This week in crypto. August 23-29: The Nixon shock and dollar dominance, ArtBlocks NFTs and more...
The Nixon Shock and dollar dominance
This August marked the 50th anniversary of one of the most significat economic events of this century – and the one that is downplayed far too often – the Nixon Shock. It influenced the entire world, as the majority of countries found themselves (literally overnight) holding a reserve currency without any intrinsic value, with a supply at the mercy of the American Federal Reserve. This issue is not only of historic importance, though. Its consequences are impacting us all, especially now that the Fed’s printing machine has been producing billions upon billions of new dollars, diluting the value of those that are hold by individuals and countries all over the planet. So how did this happen?
The after-war Bretton-Woods agreement, championed by the US, was supposed to bring monetary order: the US holding over two-thirds of the world’s gold, it was decided that the gold-pegged dollar would become the world’s reserve currency. Fixed at $35/ounce, dollars were redeemable for gold at any time. However, US economic struggles and later need to finance the war in Vietnam made it impossible to keep their word. So Nixon threw the US obligations out of the window and unilaterally un-pegged dollar from gold.
Without gold redemption, the Fed could print as much as it wished – and it printed plenty, to distribute mostly among the well-connected and powerful figures of the American business, bringing big money and politics closer than ever.
US diplomats have been excelling in their art, trying to keep the dollar as the dominant reserve currency across the globe, which motivated the Fed to print even more. Some countries with rebellious ideas of replacing dollar with other currencies saw American troops landing on their soil, others – economic hurdles. To this day dollar is a universal unit of account and the most popular reserve currency, which makes other countries dependent on the USA and the Fed in particular.
The Covid-related money-printing frenzy has shown the extent to which countries and people holding dollars do not have any control over it, and the search for an alternative store of value has become paramount. Some countries began to pile gold, El Salvador bet on Bitcoin. Others, however, have been silently watching the depreciation of their reserves, lost within intricate political maneuvres.
On a personal level people are more agile and quick to invest their dollars into real assets.

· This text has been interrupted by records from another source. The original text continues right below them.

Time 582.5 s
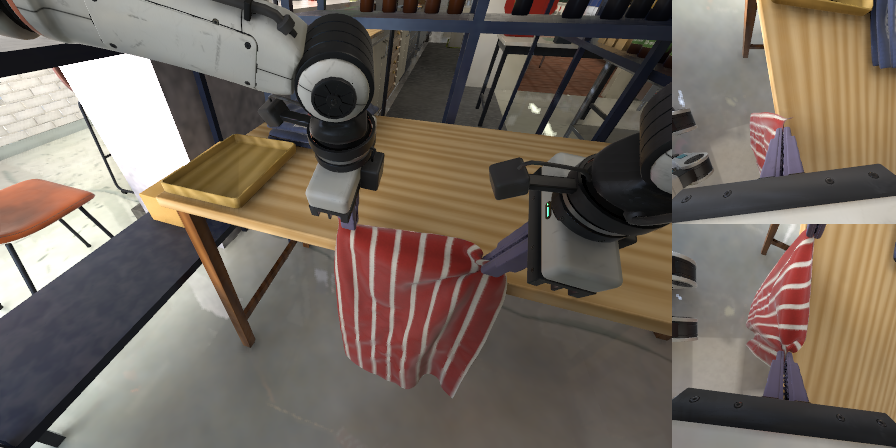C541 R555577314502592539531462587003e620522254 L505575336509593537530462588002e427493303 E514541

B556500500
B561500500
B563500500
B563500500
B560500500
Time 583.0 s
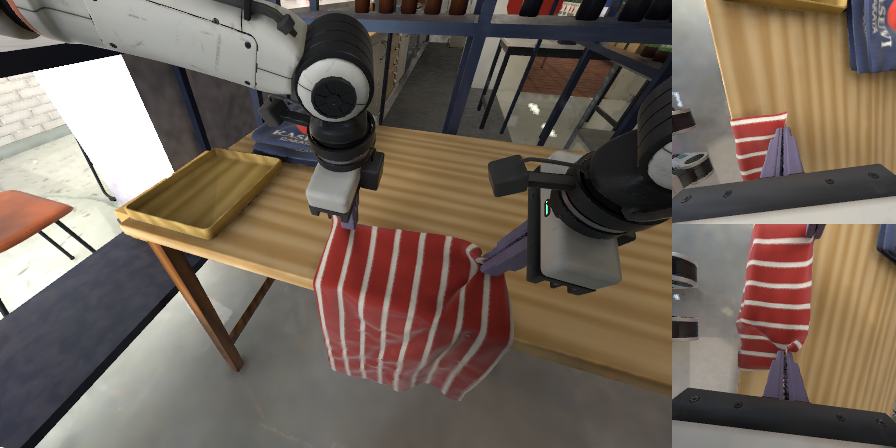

Stocks, real estate, art or commodities… their prices are not miraculously going up. It’s the buying power of dollar that is going down, and we believe that this is only the beginning.
Luckily, Bitcoin has no borders, no decision-makers, no politics. It cannot be invaded in the name of peace, and it cannot be imprisoned under whatever pretext. To us it is the ultimate store of value, and its fast-increasing adoption proves the point much better than confusing attempts to justify unlimited money printing.
Art and NFT
NFT sales continue marking new highs, with over $2.8Bn trading volume in August across platforms (DAppRadar).
The leaders unsurprisingly include Axie Infinity, which is still most popular crypto game by volume, and Cryptopunks - collectible pixellated images that keep on setting new records with an average price of almost $200k (they’re so hot now that even VISA bought itself a Cryptopunk for 49.5 ETH).
The third place is more of a surprise, with Artblocks collection that is rapidly gaining traction: $3.3M was recently paid for a single artpiece called “The Tulip”. Art blocks are designed by different artists, but all have one main characteristic in common: every NFT is created directly on Ethereum, where the artist deploys their algorithm. The final image is generated via the hash string provided by the token, making it a crypto-native piece of art.
Markets
Bitcoin
In the beginning of the week Bitcoin price marked a higher high of over $50k, but later corrected itself by 5%, landing below $48k.
This week’s speech of the Fed’s Chair Jerome Powell was considered overall as “uber dovish” (the Fed expected to maintain low interest rates of 0-0.25%), even if he hinted that the Fed would begin to reduce the pace of its asset purchases in a move known as tapering.
Overall this means that the dollar won’t get stronger any time soon, and the stocks reacted accordingly, with S&P500 hitting (yet another) high and Bitcoin analysts being predominantly positive too.
Ethereum
Ethereum continued to trade sideways this week, oscillating around $3200.
Quote of the week
“Over the last 60 years, Visa has built a collection of historic commerce artifacts - from early paper credit cards to the zip-zap machine. Today, as we enter a new era of NFT-commerce, Visa welcomes CryptoPunk #7610 to our collection.”